Global Health Fellows

Rice 360˚’s Global Health Fellows are post-baccalaureate students hired by Rice 360° to continue the design and revision process of the undergraduate students’ technologies. They work to streamline each design and prepare the technologies for eventual clinical trials at Rice 360˚’s partner hospital – the Queen Elizabeth Central Hospital in Blantyre, Malawi.

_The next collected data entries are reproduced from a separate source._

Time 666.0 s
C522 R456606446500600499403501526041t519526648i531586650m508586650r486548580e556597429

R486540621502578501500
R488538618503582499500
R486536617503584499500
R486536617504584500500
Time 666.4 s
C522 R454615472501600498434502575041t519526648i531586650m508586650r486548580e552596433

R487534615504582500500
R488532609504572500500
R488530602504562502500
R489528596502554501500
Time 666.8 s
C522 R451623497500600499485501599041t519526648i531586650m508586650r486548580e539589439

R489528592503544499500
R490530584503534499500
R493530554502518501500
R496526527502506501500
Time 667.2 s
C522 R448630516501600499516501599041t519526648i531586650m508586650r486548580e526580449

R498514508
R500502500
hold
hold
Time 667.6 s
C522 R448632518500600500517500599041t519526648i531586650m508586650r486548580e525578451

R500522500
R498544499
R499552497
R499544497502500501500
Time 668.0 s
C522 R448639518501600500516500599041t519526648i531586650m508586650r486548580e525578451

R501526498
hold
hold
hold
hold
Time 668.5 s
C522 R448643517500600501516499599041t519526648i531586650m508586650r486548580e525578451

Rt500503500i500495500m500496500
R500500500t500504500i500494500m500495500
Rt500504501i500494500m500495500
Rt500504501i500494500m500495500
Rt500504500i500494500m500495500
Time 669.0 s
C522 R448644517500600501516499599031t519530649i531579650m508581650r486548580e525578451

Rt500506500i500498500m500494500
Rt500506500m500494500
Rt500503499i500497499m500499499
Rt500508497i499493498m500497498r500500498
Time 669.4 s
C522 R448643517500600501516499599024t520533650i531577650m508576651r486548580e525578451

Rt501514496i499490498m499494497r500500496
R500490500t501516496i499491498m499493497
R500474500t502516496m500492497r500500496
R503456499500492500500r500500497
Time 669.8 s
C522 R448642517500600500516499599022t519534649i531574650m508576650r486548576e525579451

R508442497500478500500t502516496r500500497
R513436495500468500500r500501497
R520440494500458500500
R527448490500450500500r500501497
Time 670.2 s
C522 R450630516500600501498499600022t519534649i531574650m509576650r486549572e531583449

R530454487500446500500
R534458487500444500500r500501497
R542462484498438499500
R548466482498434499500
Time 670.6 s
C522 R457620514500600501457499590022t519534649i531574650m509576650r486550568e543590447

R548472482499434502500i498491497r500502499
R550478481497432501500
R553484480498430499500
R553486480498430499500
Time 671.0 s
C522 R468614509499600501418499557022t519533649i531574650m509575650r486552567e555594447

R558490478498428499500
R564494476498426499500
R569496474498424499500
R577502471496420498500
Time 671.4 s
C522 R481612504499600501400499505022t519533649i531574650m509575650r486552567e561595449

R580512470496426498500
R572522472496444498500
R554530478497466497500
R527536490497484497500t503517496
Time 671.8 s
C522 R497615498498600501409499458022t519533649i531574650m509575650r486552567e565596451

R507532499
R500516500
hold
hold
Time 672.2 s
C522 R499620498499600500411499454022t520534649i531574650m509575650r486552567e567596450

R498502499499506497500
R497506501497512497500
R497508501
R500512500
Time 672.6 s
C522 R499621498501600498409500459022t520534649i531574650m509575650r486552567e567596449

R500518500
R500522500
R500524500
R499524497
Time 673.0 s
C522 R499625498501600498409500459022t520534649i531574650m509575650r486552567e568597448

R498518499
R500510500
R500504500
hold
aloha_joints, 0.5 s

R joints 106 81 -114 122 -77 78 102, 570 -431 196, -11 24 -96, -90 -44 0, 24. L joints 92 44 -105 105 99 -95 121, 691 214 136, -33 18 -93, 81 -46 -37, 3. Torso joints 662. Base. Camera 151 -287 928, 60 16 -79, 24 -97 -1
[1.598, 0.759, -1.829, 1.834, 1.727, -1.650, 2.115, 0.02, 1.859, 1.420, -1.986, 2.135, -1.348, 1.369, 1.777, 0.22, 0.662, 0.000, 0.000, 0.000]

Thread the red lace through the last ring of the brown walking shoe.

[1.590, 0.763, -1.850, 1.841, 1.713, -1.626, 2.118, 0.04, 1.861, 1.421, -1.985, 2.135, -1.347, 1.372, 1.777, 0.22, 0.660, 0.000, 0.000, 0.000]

Meet our current Global Health Fellows and follow their work here.

Our Partners

Rice 360˚’s partners—both domestic and international—support the development and eventual dissemination of our technologies by identifying needs for low-cost technologies and providing feedback on new designs.

To close the implementation gap and achieve real gains in global health, Rice 360° brings together leading expertise from the Jones Graduate School of Business, the James A. Baker III Institute for Public Policy, and the Rice Alliance for Technology Entrepreneurship to research and implement effective methods of delivery for appropriate health technologies in the developing world.  Such methods might incorporate local resources and generate local economic growth and innovation. Rice 360° faculty members seek to understand the cultural determinants influencing technology adoption, as well as the means of production and distribution that will deliver technologies to people in need.